= Asian Institute of Gemological Sciences =

Thai gemological school and laboratory

The Asian Institute of Gemological Sciences (AIGS) is a private gemological school and gemological laboratory based in Bangkok, Thailand.

== History ==
The AIGS was founded in 1978 and was Thailand's first educational facility devoted to the study of gemstones. The school and the laboratory are located in the Jewelry Trade Center, on Silom Road, in the heart of the gem and jewellery district of Bangkok.

The AIGS school offers an Accredited Gemologist (A.G.) diploma (in Thai or English language) including "gemstone identification", "gemstone grading and pricing", "synthetics and treatments identification", and "diamonds".
It also offers short courses such as introduction to gemology and jewelry design. With about 15,000 graduates from all over the world, it is one of the leading Gemological institutes in Southeast Asia.

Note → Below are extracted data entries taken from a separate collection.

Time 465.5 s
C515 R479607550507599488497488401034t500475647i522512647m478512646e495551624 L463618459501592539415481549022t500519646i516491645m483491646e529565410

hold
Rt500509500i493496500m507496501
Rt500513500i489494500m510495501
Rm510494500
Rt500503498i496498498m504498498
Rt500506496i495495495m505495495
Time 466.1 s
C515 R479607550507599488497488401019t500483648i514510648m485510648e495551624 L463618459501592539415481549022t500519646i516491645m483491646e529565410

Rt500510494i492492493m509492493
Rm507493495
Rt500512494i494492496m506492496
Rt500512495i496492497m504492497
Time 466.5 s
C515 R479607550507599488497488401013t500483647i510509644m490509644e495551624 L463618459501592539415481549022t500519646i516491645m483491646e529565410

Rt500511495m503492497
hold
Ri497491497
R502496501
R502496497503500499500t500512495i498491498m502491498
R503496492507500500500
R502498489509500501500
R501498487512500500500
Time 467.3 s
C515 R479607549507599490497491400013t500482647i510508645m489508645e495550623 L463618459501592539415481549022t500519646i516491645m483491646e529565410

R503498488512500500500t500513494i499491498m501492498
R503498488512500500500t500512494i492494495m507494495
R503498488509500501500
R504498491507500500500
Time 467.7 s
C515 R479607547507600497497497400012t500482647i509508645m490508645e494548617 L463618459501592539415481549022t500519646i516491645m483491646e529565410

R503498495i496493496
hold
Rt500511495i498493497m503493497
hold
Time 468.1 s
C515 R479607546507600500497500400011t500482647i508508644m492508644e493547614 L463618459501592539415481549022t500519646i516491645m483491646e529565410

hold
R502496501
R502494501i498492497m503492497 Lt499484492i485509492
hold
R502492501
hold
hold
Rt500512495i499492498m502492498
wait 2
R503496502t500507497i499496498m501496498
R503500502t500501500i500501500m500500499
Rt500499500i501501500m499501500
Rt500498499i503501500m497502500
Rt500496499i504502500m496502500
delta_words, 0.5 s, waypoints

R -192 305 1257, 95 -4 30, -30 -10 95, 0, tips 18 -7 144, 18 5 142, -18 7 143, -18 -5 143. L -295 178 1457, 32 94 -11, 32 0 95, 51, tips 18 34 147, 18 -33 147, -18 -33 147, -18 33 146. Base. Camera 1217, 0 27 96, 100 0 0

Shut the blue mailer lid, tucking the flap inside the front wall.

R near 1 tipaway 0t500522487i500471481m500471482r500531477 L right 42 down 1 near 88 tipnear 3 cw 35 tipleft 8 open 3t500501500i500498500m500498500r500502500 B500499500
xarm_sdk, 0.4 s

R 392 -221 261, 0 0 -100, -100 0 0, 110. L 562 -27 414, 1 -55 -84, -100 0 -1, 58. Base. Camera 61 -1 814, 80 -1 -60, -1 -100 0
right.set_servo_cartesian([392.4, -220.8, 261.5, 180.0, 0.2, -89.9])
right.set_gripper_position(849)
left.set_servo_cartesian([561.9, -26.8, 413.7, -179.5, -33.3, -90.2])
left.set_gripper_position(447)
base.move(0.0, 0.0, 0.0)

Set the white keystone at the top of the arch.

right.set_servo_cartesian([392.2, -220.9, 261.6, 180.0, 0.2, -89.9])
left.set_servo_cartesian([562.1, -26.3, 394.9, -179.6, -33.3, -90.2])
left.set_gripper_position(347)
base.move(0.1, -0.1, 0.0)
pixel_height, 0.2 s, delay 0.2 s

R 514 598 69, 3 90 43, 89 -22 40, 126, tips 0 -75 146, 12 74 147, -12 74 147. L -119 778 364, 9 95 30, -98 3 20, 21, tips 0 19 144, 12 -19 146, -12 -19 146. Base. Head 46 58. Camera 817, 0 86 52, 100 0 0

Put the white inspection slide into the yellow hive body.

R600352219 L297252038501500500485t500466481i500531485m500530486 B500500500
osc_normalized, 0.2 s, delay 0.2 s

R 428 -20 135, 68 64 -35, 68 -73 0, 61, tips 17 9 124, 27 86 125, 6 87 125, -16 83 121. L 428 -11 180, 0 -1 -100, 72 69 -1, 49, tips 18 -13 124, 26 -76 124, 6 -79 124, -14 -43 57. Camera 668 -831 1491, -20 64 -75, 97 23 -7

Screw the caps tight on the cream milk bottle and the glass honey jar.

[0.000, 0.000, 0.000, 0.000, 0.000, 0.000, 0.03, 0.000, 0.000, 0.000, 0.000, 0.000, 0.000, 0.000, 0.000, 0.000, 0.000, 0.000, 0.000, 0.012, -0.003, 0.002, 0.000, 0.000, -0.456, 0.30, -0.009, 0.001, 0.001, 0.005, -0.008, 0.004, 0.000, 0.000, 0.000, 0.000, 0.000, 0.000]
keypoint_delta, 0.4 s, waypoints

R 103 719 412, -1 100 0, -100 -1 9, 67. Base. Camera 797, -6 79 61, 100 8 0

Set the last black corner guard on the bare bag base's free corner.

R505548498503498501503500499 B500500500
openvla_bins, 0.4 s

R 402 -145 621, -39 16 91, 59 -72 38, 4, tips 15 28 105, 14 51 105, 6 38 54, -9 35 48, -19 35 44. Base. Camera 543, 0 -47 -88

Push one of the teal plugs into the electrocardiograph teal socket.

The AIGS Gemological Laboratory was the first professional Gemological laboratory to be established in Asia (1978). It is a member of the Thai Gem and Jewelry Traders Association (TGJTA), and the International Colored Gemstone Association (ICA). The AIGS Gem Laboratory is very well known for its expertise in colored gemstones, especially ruby, sapphire, emerald, jade and rare stones, but it also provides identification and grading services for diamonds and jewelry.